Bad performance on ImageNet variants #15

tjddus9597 · 2023-09-20T07:15:18Z

I ran the FLYP code to compare with "Masked Images Are Counterfactual Samples for Robust Fine-tuning, CVPR 2023", using ViT-B/32 model.
I expect that FLYP can be competitive with other methods, but the performance on OOD datasets of model trained with FLYP is significantly degraded.

Zero-shot CLIP performance using ViT-B/32 is the following:
ImageNet Top-1 accuracy: 63.4
ImageNetV2 Top-1 accuracy: 55.9
ImageNetR Top-1 accuracy: 69.3
ImageNetSketch Top-1 accuracy: 42.3
ImageNetA Top-1 accuracy: 31.4

I ran just one epoch training with FLYP, but its performance is:
ImageNet Top-1 accuracy: 73.3
ImageNetV2 Top-1 accuracy: 62.6
ImageNetR Top-1 accuracy: 63.1
ImageNetSketch Top-1 accuracy: 40.9
ImageNetA Top-1 accuracy: 25.9

FLYP cannot preserve the robustness, and the performances on ImageNet-R, ImageNet Sketch, and ImageNet-A are dropped compared to Zero-shot CLIP, even just trained for an epoch. I use the same parameters that are used in training for ViT-B/16 experiments.

Can you clarify this phenomenon? Are there any wrong things in this experiment?

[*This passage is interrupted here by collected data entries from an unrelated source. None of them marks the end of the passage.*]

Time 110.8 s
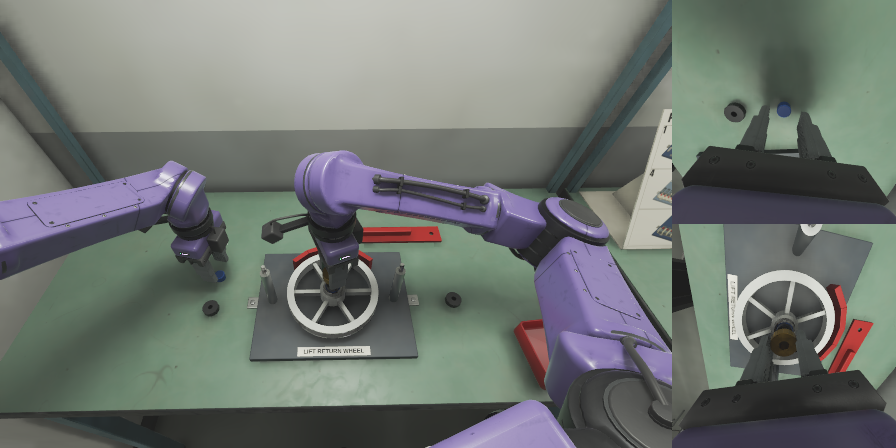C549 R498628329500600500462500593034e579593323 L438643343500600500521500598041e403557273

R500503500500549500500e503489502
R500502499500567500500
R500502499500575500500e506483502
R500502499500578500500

SachinG007 · 2023-09-20T16:28:43Z

Hi,
Can you check if you are able to get correct results with B/16? I personally have tried B/16, L/14, L/14-336px and even many other people in the community have tried FLYP and reported good performance.
I can try running B/32 though after ICLR deadline.

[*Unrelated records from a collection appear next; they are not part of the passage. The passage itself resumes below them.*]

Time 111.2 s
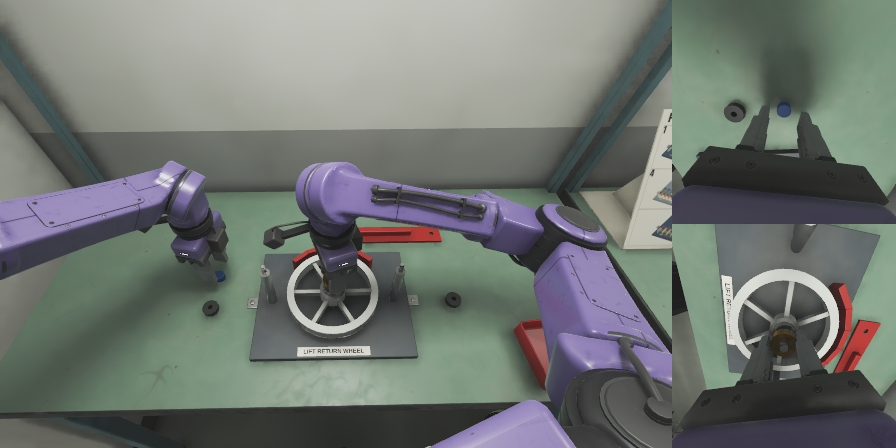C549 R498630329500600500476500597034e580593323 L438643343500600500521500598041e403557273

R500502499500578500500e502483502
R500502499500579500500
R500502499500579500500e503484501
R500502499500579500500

But thanks for sharing these numbers. Could you also compare them with standard finetuning if you have those numbers as well.

tjddus9597 · 2023-09-20T17:06:41Z

It appears that weight ensemble is not applied in the current code. I cannot see the line where args.alpha is used.
Is it normal for the results without weight ensembling to drop in performance in some datasets as shown above?
Or, is the above result weird even if weight ensembling is not applied?

As mentioned in the comment, I will also experiment with ViT-B/16.

SachinG007 · 2023-09-20T17:30:32Z

The results should be much better even without weight ensembling. I am not really sure about what the baseline for say standard cross entropy finetuning would be, but still FLYP should give better OOD accuracies than zeroshot (even without ensembling). I used the ensembling code from https://github.com/mlfoundations/wise-ft.

Let me know the ViTB/16 numbers once you get them and we can debug then

SachinG007 · 2023-10-08T22:27:11Z

Hi,
Were you able to check this on other models?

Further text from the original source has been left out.